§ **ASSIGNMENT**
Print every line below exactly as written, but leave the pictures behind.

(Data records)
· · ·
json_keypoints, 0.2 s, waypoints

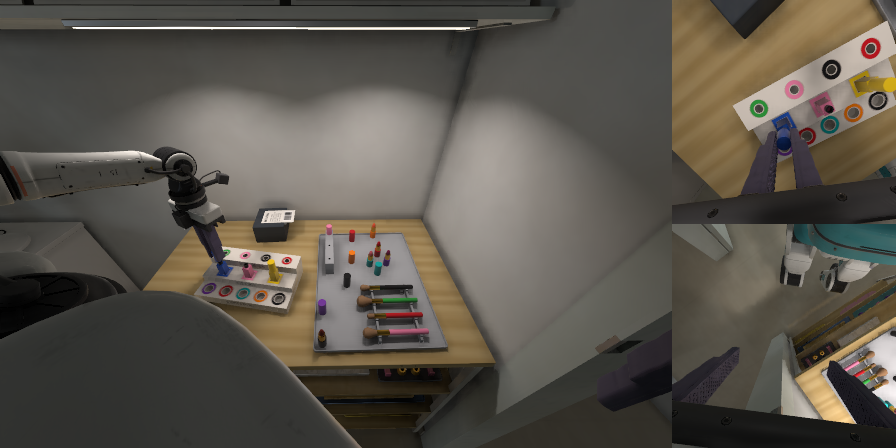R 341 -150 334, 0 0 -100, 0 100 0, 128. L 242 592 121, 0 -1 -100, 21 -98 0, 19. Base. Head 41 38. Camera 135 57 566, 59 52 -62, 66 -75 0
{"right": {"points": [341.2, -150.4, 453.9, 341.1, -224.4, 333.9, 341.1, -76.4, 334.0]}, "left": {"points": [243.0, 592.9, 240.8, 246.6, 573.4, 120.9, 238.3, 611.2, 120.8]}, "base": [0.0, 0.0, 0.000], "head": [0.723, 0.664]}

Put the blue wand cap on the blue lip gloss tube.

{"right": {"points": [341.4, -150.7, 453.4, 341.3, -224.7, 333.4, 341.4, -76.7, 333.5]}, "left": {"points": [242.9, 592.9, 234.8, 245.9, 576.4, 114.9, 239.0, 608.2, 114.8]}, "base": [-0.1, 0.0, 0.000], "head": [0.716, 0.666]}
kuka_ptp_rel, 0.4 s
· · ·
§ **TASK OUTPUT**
json_keypoints, 0.2 s, waypoints

R 341 -150 334, 0 0 -100, 0 100 0, 128. L 242 592 121, 0 -1 -100, 21 -98 0, 19. Base. Head 41 38. Camera 135 57 566, 59 52 -62, 66 -75 0
{"right": {"points": [341.2, -150.4, 453.9, 341.1, -224.4, 333.9, 341.1, -76.4, 334.0]}, "left": {"points": [243.0, 592.9, 240.8, 246.6, 573.4, 120.9, 238.3, 611.2, 120.8]}, "base": [0.0, 0.0, 0.000], "head": [0.723, 0.664]}

Put the blue wand cap on the blue lip gloss tube.

{"right": {"points": [341.4, -150.7, 453.4, 341.3, -224.7, 333.4, 341.4, -76.7, 333.5]}, "left": {"points": [242.9, 592.9, 234.8, 245.9, 576.4, 114.9, 239.0, 608.2, 114.8]}, "base": [-0.1, 0.0, 0.000], "head": [0.716, 0.666]}
kuka_ptp_rel, 0.4 s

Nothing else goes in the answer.